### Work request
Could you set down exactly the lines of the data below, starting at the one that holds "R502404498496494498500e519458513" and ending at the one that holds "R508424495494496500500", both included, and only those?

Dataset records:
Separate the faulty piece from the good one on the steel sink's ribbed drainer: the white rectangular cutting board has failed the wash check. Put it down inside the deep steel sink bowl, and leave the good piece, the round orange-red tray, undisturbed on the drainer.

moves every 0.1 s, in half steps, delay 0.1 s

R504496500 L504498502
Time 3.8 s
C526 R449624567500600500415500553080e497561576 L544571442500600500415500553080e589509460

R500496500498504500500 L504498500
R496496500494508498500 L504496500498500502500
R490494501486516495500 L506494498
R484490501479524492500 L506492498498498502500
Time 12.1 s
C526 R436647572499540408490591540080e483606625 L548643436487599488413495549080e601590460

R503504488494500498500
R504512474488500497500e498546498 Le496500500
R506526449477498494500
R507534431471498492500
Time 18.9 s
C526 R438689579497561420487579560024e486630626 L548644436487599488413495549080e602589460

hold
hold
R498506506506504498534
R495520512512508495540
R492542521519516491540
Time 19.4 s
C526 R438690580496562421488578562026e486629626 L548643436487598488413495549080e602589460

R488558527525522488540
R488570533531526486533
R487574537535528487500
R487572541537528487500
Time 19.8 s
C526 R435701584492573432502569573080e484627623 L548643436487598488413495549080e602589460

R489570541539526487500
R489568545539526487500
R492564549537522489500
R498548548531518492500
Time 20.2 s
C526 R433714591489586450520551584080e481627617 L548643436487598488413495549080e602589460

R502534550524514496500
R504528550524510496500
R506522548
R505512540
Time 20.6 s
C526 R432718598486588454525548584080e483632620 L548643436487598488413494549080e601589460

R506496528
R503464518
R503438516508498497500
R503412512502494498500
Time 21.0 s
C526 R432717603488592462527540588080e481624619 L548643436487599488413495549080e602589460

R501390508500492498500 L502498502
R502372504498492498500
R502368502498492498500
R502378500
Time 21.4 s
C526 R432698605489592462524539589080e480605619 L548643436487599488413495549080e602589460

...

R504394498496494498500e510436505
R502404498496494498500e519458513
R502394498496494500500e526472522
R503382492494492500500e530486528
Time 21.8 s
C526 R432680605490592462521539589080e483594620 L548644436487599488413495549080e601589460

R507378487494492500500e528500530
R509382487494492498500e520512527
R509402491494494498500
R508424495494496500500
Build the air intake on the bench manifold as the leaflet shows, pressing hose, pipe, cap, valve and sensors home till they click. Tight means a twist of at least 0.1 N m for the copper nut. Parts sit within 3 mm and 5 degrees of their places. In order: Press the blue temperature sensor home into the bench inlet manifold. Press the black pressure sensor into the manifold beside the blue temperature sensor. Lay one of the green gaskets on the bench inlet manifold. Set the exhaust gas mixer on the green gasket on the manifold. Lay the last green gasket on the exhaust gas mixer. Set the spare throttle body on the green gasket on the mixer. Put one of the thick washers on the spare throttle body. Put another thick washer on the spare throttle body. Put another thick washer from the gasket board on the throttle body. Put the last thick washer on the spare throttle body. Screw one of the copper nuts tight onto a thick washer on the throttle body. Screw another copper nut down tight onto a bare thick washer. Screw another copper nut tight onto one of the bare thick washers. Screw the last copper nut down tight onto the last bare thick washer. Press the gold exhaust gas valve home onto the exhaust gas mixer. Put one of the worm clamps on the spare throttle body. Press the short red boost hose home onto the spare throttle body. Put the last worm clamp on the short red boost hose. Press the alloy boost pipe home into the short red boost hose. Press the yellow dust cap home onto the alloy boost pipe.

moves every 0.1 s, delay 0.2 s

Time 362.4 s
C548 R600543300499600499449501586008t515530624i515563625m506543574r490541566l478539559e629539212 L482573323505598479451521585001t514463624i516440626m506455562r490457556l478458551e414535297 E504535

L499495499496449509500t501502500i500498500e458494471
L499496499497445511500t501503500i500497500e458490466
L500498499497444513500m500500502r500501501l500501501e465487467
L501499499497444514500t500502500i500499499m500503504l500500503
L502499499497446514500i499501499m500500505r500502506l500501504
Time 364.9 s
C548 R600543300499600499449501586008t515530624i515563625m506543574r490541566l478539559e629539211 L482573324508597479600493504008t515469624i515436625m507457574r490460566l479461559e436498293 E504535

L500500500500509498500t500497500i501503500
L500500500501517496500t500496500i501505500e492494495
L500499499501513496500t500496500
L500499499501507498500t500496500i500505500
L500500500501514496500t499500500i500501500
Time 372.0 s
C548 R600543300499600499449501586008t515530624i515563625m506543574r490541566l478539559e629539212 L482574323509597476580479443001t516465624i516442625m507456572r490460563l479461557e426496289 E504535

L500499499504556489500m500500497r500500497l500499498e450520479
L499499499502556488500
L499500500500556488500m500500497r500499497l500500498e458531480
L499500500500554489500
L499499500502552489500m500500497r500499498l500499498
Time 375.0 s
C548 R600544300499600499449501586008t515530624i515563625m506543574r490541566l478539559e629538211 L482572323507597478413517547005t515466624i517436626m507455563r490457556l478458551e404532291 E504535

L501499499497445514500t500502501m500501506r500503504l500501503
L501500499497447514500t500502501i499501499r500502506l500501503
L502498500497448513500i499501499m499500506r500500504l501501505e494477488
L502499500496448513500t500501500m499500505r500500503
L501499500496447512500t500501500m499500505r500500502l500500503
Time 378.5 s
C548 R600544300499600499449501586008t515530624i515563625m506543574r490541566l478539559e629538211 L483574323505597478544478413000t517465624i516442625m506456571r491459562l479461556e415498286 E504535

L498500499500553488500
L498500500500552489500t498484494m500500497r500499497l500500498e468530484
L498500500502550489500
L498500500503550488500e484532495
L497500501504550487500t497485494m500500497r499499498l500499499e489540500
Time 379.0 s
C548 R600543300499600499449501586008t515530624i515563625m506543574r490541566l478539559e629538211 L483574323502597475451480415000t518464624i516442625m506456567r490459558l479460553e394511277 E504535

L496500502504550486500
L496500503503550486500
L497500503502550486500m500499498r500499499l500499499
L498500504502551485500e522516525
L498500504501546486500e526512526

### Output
R502404498496494498500e519458513
R502394498496494500500e526472522
R503382492494492500500e530486528
Time 21.8 s
C526 R432680605490592462521539589080e483594620 L548644436487599488413495549080e601589460

R507378487494492500500e528500530
R509382487494492498500e520512527
R509402491494494498500
R508424495494496500500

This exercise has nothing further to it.